I've been overweight most of my life.
In 1987, not yet forty years old, I achieved the material goals I'd been working for all my life. The company I founded, Autodesk, Inc., had achieved a commanding position in its industry, enriching me beyond the bounds of even my perfervid imagination. I'd handed the management over to willing and capable people and returned full-time to the work I love most, programming and writing. I'd moved to a beautiful house on a cliff overlooking the Pacific Ocean, shared with my intelligent, resourceful, and attractive wife.
What's wrong with this picture? Well, I was fat as a hawg and in lousy shape. I hadn't exercised since high school. I'd lost some weight once in the mid 1970s, but put it all back on in less than a year.
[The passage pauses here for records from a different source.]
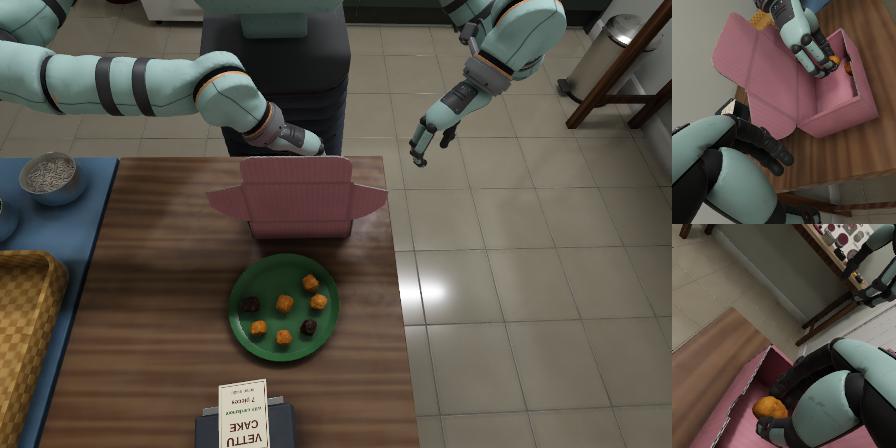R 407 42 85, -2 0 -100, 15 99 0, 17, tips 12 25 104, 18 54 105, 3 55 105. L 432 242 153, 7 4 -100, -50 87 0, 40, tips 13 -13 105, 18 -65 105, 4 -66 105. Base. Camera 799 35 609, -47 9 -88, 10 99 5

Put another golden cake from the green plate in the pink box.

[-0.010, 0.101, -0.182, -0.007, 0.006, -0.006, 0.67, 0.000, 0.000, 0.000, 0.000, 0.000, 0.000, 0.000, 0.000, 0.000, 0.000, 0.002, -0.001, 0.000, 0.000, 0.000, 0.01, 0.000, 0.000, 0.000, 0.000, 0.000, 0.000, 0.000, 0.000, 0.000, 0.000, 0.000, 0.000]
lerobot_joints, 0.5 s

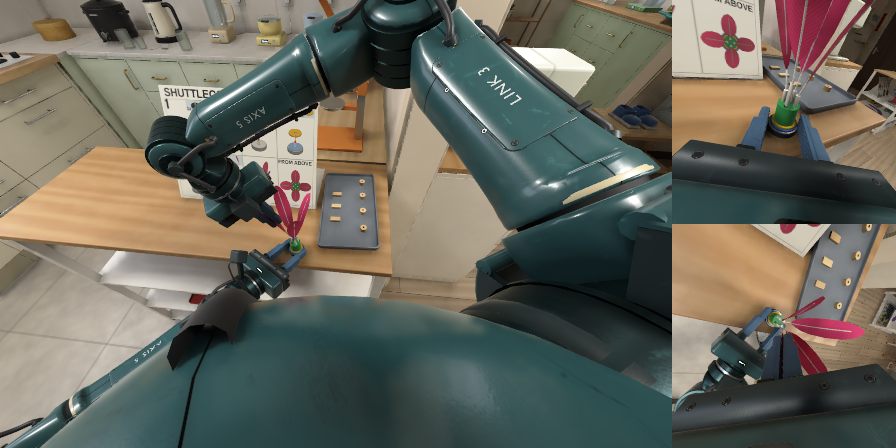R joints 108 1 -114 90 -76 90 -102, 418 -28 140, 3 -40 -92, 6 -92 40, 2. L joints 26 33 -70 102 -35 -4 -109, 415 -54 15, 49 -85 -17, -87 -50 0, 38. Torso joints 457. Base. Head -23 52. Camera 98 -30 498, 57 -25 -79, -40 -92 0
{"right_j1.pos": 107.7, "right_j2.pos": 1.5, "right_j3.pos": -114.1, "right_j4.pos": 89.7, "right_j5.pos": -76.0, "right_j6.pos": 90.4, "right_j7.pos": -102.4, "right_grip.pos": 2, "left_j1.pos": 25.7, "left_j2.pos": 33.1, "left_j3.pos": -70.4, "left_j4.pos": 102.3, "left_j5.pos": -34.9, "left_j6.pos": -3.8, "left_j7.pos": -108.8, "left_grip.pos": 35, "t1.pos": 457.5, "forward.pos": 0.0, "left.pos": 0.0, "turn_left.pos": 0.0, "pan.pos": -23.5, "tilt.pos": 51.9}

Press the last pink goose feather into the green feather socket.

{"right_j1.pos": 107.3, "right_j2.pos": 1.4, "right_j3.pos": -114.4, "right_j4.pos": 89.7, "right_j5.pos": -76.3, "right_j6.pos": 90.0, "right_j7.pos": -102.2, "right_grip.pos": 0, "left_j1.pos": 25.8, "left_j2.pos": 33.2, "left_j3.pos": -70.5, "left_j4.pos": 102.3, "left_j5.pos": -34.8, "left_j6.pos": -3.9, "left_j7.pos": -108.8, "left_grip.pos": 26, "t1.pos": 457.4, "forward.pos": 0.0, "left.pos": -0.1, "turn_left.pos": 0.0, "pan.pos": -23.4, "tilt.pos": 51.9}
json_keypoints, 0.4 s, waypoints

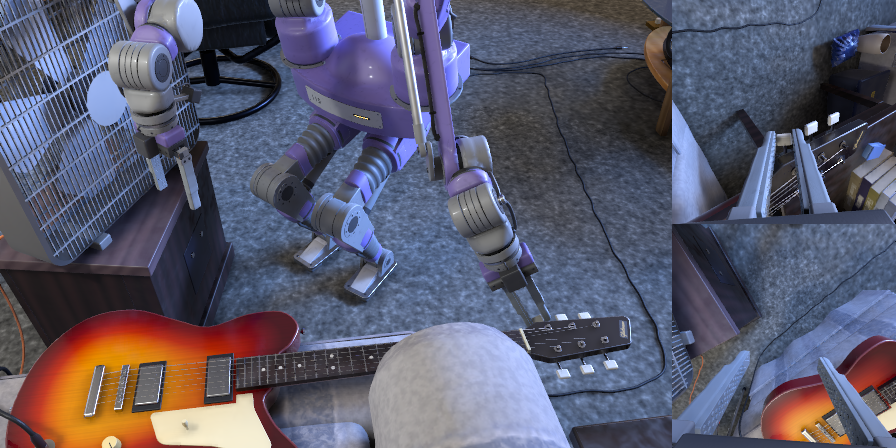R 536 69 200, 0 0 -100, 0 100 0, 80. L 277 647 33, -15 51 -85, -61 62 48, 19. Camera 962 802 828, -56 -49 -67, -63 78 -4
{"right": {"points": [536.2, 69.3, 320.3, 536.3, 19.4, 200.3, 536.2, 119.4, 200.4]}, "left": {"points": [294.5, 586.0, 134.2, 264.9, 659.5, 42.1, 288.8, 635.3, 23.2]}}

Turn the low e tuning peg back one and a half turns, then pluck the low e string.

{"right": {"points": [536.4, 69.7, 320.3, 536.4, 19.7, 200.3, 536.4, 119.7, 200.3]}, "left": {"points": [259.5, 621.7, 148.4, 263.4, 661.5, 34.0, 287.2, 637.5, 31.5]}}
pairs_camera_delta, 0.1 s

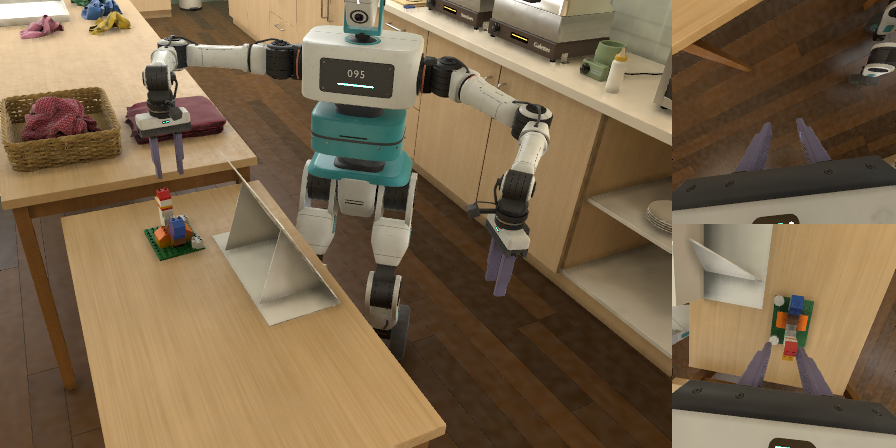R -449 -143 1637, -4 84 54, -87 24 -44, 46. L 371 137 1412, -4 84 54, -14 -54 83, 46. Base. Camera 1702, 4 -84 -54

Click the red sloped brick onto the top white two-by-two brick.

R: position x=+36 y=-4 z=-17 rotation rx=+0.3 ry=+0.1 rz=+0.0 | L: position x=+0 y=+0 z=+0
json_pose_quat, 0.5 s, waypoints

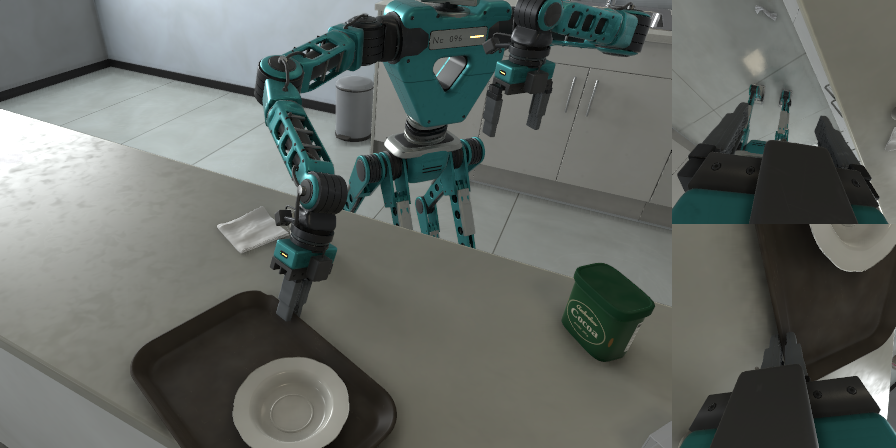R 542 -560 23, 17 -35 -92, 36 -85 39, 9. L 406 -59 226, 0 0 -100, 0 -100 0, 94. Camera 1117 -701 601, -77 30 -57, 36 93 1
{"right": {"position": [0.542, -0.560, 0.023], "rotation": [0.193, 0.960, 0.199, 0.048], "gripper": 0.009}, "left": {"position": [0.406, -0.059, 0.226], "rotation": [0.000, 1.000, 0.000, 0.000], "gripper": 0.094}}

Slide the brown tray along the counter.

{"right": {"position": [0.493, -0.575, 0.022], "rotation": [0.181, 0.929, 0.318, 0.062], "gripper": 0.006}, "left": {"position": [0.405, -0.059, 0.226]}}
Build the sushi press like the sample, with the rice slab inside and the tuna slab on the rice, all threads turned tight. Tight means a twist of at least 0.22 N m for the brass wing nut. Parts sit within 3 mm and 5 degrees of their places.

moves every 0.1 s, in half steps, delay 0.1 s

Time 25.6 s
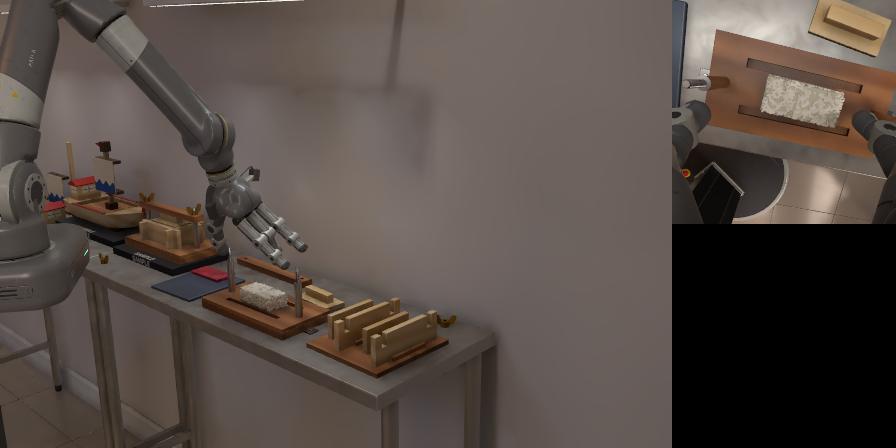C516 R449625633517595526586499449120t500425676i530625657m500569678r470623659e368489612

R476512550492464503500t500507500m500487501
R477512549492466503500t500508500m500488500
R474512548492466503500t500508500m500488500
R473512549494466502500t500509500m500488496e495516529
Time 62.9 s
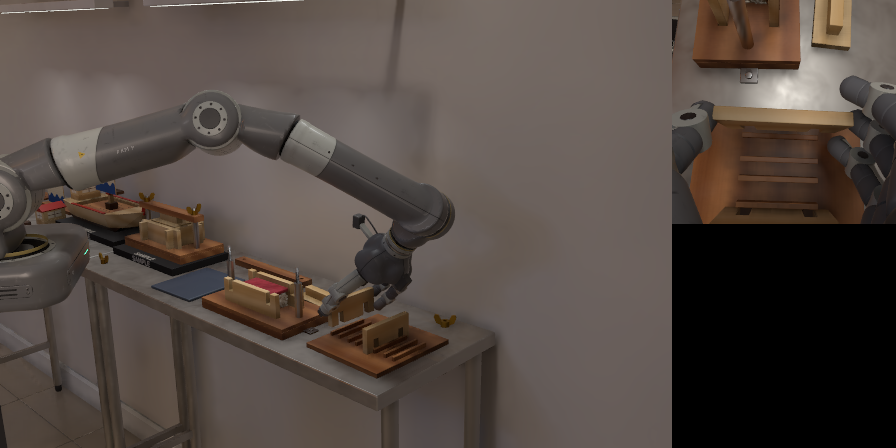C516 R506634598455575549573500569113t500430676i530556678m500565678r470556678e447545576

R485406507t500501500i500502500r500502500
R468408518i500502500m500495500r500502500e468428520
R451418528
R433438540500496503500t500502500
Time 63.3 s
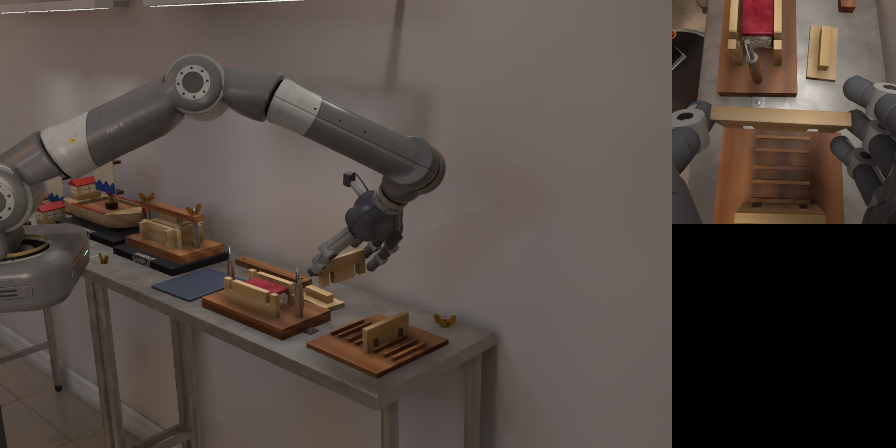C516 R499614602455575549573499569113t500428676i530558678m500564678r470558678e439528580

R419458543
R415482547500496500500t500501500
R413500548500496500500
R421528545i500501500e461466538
Life has a way of evening things out. And, I figured, dropping dead before forty would balance out a great deal of the success I'd clawed from the flinty soil of life. What a drag.
So, there was nothing for it but to shed all those pounds I'd packed on through the stressful years of starting, growing, and running a company. ``If all you have is a hammer, everything looks like a nail.'' I'm an engineer. I decided to approach weight loss as an engineering problem.
I studied the human body the way I'd tackle a misbehaving electronic circuit or computer program: develop a model of how it works, identify the controls that affect it, and finally adjust those controls to set things aright.
It worked. In less than a year, totally under my own direction and without any drugs or gimmicks, I went from 215 pounds to 145 and achieved physical fitness. Since then, I've kept my weight right where I want it with none of the yoyo swings I'd suffered in the past. All of this was accomplished in less than 15 minutes a day, and without any significant changes in the way I choose to live my life.
What's more, I came to understand the game of weight control. Confidence, founded in understanding and confirmed by success, makes maintaining an ideal weight far more likely. What I discovered was so simple, so obvious, yet so profound and useful I decided to make the tools that worked for me available to everybody. So I wrote this book.
I lost weight recently enough to remember clearly what dieting involves but long enough ago to be confident I have a way to avoid gaining it back. I understand what you've gone through trying to lose weight previously. I know what lies ahead. I've been there. It's worth it.